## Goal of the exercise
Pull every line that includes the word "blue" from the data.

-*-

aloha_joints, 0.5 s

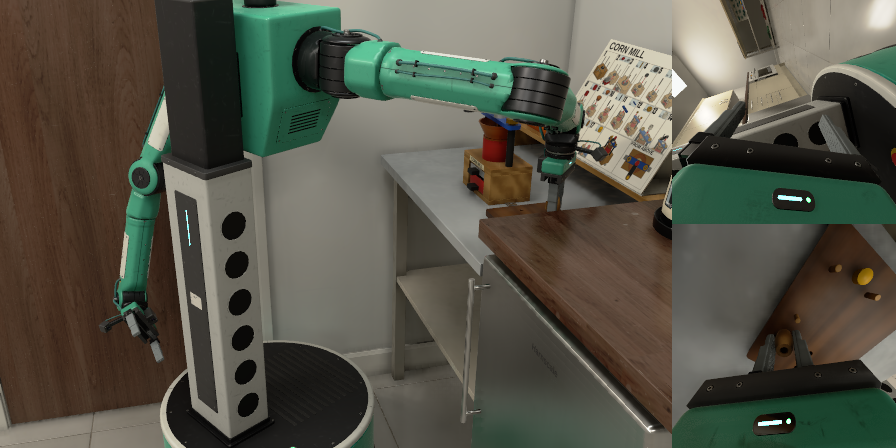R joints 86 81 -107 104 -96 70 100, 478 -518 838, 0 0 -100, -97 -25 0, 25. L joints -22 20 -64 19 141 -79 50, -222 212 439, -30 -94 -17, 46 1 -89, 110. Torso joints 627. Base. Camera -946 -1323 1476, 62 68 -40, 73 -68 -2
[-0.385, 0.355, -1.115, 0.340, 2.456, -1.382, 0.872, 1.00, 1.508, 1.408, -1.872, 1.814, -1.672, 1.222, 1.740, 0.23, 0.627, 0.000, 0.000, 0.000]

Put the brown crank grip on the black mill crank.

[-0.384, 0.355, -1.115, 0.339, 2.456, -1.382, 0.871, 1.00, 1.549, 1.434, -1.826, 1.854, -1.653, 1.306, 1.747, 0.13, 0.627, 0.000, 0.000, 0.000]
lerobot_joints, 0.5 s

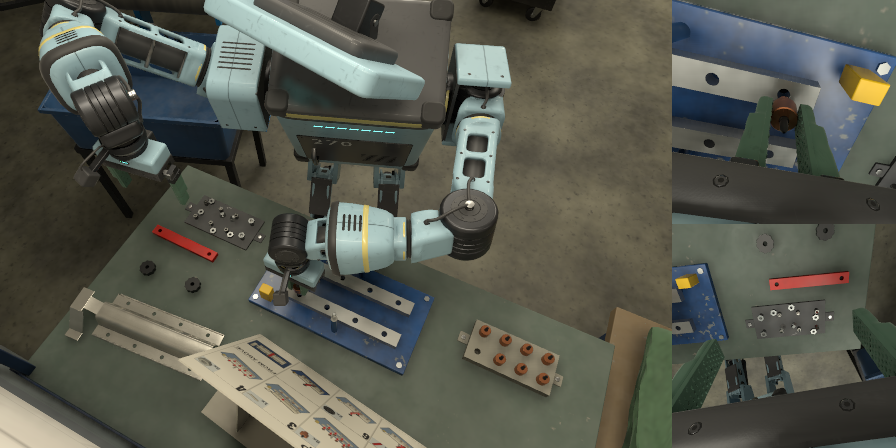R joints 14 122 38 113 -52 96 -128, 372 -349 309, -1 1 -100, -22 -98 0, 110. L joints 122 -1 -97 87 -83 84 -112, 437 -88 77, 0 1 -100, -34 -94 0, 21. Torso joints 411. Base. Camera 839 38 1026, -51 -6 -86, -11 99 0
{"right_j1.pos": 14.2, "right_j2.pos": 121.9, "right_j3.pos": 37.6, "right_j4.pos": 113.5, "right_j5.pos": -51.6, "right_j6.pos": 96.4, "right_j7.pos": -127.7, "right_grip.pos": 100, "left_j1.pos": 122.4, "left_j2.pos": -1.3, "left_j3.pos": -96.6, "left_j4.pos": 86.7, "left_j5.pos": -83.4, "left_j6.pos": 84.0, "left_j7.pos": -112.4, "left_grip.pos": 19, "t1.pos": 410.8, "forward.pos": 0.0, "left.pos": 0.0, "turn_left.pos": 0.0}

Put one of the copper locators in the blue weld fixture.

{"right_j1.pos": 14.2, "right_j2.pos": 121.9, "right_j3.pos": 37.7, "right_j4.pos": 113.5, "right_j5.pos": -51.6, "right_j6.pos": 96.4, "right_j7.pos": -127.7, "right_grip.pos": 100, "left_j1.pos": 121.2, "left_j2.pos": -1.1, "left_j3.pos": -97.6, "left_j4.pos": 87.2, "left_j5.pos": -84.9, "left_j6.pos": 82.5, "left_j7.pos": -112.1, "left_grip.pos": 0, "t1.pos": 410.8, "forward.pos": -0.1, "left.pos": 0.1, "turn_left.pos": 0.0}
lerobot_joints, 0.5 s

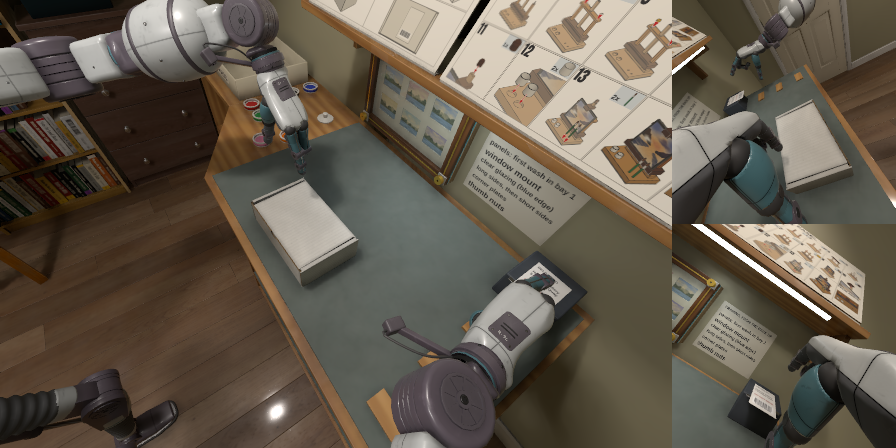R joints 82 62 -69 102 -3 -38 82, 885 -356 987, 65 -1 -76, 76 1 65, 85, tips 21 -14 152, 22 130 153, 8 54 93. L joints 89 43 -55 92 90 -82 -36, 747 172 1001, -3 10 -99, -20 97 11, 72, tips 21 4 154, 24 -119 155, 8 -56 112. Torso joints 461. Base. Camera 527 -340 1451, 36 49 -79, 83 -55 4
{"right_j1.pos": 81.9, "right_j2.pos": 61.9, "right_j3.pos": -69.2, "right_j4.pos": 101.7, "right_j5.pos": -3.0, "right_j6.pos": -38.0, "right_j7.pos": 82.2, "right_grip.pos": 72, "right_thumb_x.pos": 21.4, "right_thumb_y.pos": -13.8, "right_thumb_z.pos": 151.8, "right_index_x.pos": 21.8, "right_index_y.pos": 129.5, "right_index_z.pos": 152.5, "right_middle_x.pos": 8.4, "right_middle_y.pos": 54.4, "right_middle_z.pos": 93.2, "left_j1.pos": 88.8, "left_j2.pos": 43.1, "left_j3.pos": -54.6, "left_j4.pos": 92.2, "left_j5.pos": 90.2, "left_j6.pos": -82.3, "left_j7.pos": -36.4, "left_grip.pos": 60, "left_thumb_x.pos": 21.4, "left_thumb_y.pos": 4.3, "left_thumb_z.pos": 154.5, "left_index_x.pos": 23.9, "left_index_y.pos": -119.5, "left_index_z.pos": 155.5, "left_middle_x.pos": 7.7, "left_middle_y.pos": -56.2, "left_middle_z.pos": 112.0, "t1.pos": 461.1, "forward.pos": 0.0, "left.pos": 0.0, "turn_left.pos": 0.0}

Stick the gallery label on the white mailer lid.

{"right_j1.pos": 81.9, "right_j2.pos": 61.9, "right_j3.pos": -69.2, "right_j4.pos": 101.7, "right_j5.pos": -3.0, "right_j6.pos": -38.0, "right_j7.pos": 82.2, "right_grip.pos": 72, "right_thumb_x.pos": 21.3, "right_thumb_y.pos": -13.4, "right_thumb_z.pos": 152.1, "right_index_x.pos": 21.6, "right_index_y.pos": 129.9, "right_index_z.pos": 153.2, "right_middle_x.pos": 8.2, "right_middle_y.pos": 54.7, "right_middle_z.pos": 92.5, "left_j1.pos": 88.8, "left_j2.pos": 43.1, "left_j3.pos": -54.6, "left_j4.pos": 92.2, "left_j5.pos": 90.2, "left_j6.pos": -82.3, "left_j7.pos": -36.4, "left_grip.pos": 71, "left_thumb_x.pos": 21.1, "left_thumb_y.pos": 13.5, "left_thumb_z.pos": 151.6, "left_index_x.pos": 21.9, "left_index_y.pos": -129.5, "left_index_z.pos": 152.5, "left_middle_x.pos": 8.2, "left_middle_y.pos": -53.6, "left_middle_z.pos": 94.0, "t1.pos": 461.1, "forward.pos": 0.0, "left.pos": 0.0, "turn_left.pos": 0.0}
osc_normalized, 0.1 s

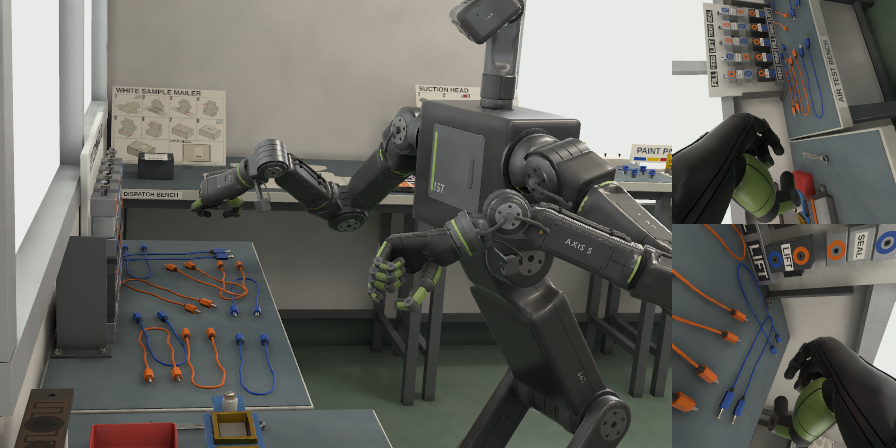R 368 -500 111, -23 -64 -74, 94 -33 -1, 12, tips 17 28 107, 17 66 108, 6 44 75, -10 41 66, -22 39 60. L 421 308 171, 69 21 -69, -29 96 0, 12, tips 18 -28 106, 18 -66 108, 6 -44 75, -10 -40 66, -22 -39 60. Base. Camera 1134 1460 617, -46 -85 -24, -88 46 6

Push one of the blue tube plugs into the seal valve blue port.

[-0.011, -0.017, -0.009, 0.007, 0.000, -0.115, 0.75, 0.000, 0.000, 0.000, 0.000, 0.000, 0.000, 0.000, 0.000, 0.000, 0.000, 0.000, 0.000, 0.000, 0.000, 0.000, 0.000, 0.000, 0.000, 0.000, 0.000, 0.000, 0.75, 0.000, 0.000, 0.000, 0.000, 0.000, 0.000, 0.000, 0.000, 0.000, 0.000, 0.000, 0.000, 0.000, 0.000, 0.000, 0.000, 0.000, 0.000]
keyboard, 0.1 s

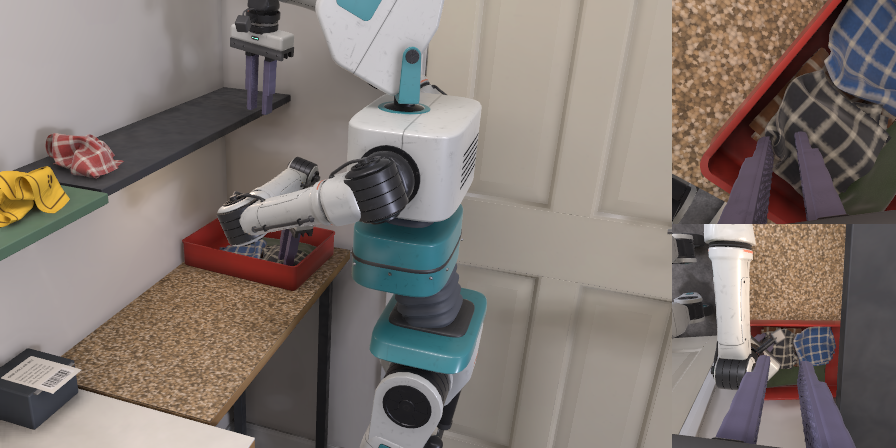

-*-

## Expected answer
Put one of the copper locators in the blue weld fixture.
Push one of the blue tube plugs into the seal valve blue port.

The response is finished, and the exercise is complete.